Steganographic message from the Second World War solved

Blog reader Gerd has deciphered an unresolved message from World War II that I recently featured. The encryption process has come up many times on this blog. What is surprising is what it was used for.

Deutsche Version

The week before last, I presented five unsolved ciphers (“cold cases”) on Cipherbrain, which I briefly showed in the ICCH forum discussion on the same day. Once again, my blog readers did a great job on this: Before the discussion had even started, two of the five cases had been solved.

I have already reported on one of the cold case solutions – blog reader Rossignol solved the Pigpen cryptogram by artist Guy de Cointet.

Quelle/Source: Otis College

Unfortunately, I did not mention that ShadowWolf has done important preliminary work for this decryption, which I want to make up for here. I also want to mention that Armin Krauß has already solved another encryption method from the same book by de Cointet, which I will discuss in a separate blog article.

The second cold case solution came even earlier.
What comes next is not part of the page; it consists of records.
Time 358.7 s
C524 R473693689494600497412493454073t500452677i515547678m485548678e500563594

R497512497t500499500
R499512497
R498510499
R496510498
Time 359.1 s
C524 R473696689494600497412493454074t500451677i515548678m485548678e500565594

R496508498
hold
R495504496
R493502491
Blog reader Gerd took just two and a half hours to post the decryption of Lambros Callimahos’ steganographic message.

Before going into details, I would like to mention that some of my blog readers have published interesting articles and videos. There is a new article on the Voynich manuscript by Richard SantaColoma. Dave Oranchak (“The Quest to Crack the Zodiac 340 Cipher”)and Nils Kopal (“The BB84 Quantum Key Exchange Protocol Explained”) have made videos available on YouTube.

The solution to the steganographic puzzle

Back to the solved cold case. Here is the image that is the subject of the following:

Quelle/Source: NSA

NSA cryptologist Lambros Callimahos describes this drawing in his book and states that a message is hidden in it. It is supposed to be an authentic mail from World War II, which seemed suspicious to a censor.
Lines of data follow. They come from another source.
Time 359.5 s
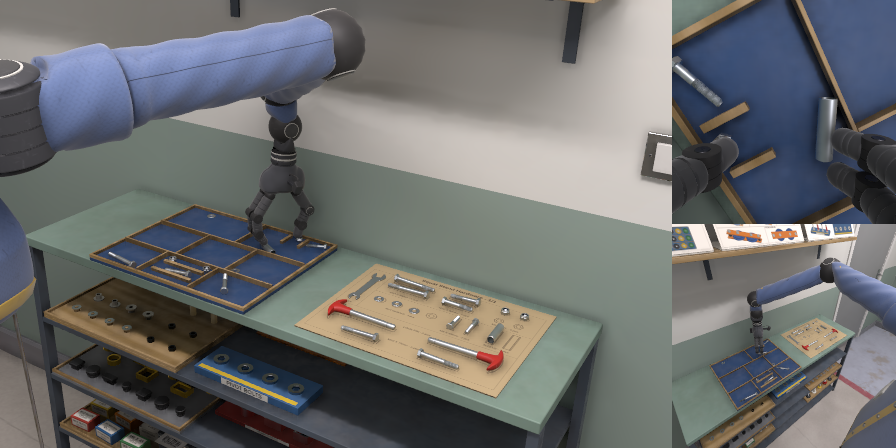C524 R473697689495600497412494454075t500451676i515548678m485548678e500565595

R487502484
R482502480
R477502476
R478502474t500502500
Blog reader P. Herden suspected that an encryption technique was used, which I have already presented umpteen times on this blog: the Anamorphicon. A detailed article on this can be found here.

How an anamorphicon works can be shown with the following postcard, which Tobias Schrödel made available to me:

Postcard-Anamorph

Quelle/Source: Schrödel

The graphic elements on the postcard are extremely elongated letters. If you compress the card to 10 percent of the width (and rotate it 90 degrees), you get the following:

Postcard-Anamorph-Sol-1

If you compress the card vertically, you get another message:

Postcard-Anamorph-Sol-2

 

The solution

P. Herden’s guess turned out to be correct. Blog reader Gerd finally found the solution. Squeezed and rotated by 90 degrees, you can see the following in the lower part of the picture:

The writing is not particularly clear, but still legible:

GOTT STRAFE ENGLAND

 

Who sent such a thing and why?

Anamorphica are usually used as gimmicks or puzzles. The Callimahos image is the first cryptogram of this kind that I know of that has a serious background.

Why anyone would send such a phrase through the mail during World War II is beyond me. Equally unclear to me is the motif of the image (the devil on a castle-like building) and the text below it. Unfortunately, Callimahos gives no clues as to who sent this picture and when. Since the plain text is written in German, it is unlikely to have taken place in England. Maybe a reader has an idea.

Congratulations and many thanks to Gerd P. Herden for this decipherment!

If you want to add a comment, you need to add it to the German version here.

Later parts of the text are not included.